Risk
Laura Poitras's follow-up to Citizenfour, filmed inside the WikiLeaks orbit from 2011 through Assange's London embassy years, with extensive access to Sarah Harrison, Jacob Appelbaum, and Assange himself.
- Directors
- Laura Poitras
- Released
- 2016
- Writers
- Laura Poitras
- Runtime
- 92 min
- Language
- English
Available on
Watch this if
Anyone who watched Citizenfour and wants Poitras's continuation of the same documentary practice — patient, observational, ethically uncomfortable. The film is hardest to watch when it should be: moments of personal disappointment, including with people Poitras herself trusted.
Skip this if
Viewers wanting a tidy narrative or hagiography.

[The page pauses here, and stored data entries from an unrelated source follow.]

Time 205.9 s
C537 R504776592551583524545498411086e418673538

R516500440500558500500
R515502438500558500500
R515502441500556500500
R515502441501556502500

The film makes the aesthetic choice to keep the camera running through ethically charged moments and trust the viewer with the discomfort.
Key takeaways
- Poitras's recut after the 2016 election (her second cut is the canonical version) folds in the change in the political stakes; both versions are worth watching.
- The Appelbaum subplot — Poitras's voiceover acknowledgment of what she knew and when — is the documentary-ethics question the film stakes itself on.
- Assange's media performance and self-curation come through more clearly here than in any other source; the film records the gap between persona and practice without underlining it.
Notes
Pair with Citizenfour (Poitras), with The Fifth Estate as a Hollywood-version negative example, and with Andy Greenberg's reporting on the Equation Group / Shadow Brokers for the contemporaneous geopolitical context. The film does not tell you what to think; that is its strength and its frustration. Required viewing for anyone teaching media ethics in the security context.